Multiple inheritance, super() and changing signature

Steven D'Aprano steve at pearwood.info
Fri Jun 3 22:51:42 EDT 2016


On Sat, 4 Jun 2016 11:06 am, Gregory Ewing wrote:

> Nagy László Zsolt wrote:
>> I do not use diamond shapes in my hierarchy, I guess that does not
>> affect me. I may be wrong.
> 
> If there are no diamonds, 

In Python 3, or Python 2 with new-style classes, there are ALWAYS diamonds
when you use multiple inheritance.


> there is no need to use super. 

Except then you are precluding others from integrating your classes into
their class hierarchies.


> Explicit inherited method calls, done correctly, will
> work fine.
> 
> The only downside is that if your inheritance hierarchy
> changes, you need to review all your inherited calls
> to make sure they're still correct.
> 
> The use of super to address that issue seems attractive.
> However, super is only applicable if some rather stringent
> requirements are met:
> 
> 1. All the methods must have compatible signatures.
> 
> 2. Except for 3 below, all classes participating in the
> hierarchy must use super for a given method if any of
> them do, including any future subclasses.
> 
> 3. There must be a class at the top of the hierarchy
> that does *not* make super calls, to terminate the chain.

Normally that will be object.

Sometimes you need to prevent messages reaching object. But to my mind,
that's a code-smell, and indicates you're doing something wrong.

"Something wrong" may be multiple inheritance itself. There is a reason why
most languages don't allow MI at all, or only allow a much restricted
subset of it, in the form of mixins or traits.
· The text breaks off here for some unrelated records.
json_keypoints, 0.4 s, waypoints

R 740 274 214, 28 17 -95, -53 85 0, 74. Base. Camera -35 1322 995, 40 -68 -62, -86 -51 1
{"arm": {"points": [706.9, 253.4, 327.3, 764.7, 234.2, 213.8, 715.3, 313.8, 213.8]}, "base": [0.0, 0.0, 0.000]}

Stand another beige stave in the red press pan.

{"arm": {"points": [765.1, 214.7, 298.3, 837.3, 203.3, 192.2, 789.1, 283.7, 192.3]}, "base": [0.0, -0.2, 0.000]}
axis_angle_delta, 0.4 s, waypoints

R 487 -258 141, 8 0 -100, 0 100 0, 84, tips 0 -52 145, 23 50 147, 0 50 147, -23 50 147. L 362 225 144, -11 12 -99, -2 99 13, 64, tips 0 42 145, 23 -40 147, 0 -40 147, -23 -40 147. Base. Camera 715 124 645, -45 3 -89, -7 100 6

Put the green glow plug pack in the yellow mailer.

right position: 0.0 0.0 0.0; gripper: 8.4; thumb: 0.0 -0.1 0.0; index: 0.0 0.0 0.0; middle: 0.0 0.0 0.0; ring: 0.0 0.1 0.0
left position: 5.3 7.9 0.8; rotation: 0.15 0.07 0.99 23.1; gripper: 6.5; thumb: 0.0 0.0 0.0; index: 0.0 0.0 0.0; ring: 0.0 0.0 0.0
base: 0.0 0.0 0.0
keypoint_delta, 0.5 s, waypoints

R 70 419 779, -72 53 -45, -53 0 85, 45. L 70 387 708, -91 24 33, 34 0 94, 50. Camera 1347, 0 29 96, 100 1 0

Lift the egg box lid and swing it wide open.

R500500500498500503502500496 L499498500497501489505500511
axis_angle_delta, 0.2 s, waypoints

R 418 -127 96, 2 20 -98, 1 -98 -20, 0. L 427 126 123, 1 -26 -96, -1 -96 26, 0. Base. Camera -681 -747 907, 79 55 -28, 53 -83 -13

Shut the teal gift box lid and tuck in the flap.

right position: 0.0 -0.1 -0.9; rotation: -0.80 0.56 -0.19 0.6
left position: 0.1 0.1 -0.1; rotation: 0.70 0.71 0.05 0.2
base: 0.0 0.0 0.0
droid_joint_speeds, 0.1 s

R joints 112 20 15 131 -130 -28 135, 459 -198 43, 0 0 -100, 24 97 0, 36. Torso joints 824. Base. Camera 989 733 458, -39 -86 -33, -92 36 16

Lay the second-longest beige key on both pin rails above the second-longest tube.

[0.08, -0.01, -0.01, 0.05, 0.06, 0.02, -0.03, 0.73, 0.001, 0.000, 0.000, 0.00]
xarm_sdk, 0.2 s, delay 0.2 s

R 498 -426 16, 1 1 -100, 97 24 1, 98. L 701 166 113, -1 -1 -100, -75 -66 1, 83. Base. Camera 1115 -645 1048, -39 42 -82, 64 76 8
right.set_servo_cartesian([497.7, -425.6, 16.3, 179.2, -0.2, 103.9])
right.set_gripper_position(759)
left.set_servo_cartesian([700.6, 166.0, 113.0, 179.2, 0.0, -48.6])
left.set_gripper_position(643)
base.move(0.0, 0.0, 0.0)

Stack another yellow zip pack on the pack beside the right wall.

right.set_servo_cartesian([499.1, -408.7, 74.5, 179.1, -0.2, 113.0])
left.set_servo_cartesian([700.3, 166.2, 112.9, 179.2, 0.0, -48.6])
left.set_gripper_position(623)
And in fact, even using inheritance alone is harder than it seems.
Composition is just as powerful and usually easier to work with.

[...]

> If you can't satisfy *all* of these reqirements, then
> you can't use super. Sorry, but that's just the way
> super is.

If you can't use super, then chances are you can't use *anything*, including
manual calls to superclass methods. There's nothing magical about the use
of super itself. If you have problems with super, then you have two
choices:

(1) Manually walk the MRO making the same calls that super would have made,
in which case you'll have the same problems super did.

(2) DON'T walk the MRO making the same calls that super would have made, in
which case you will have all the problems that super solves. Namely, you
will either miss calling superclass methods, or you will call them two many
times.


In a straight linear single inheritance class hierarchy, walking the MRO is
trivial whether you use super or not, but not using super restricts you to
never using super. But in MI, not using super almost certainly means you're
doing it wrong.

(If you're lucky, you can get away with it if the methods you fail to call
aren't needed, or do nothing, and the methods you call twice are harmless.)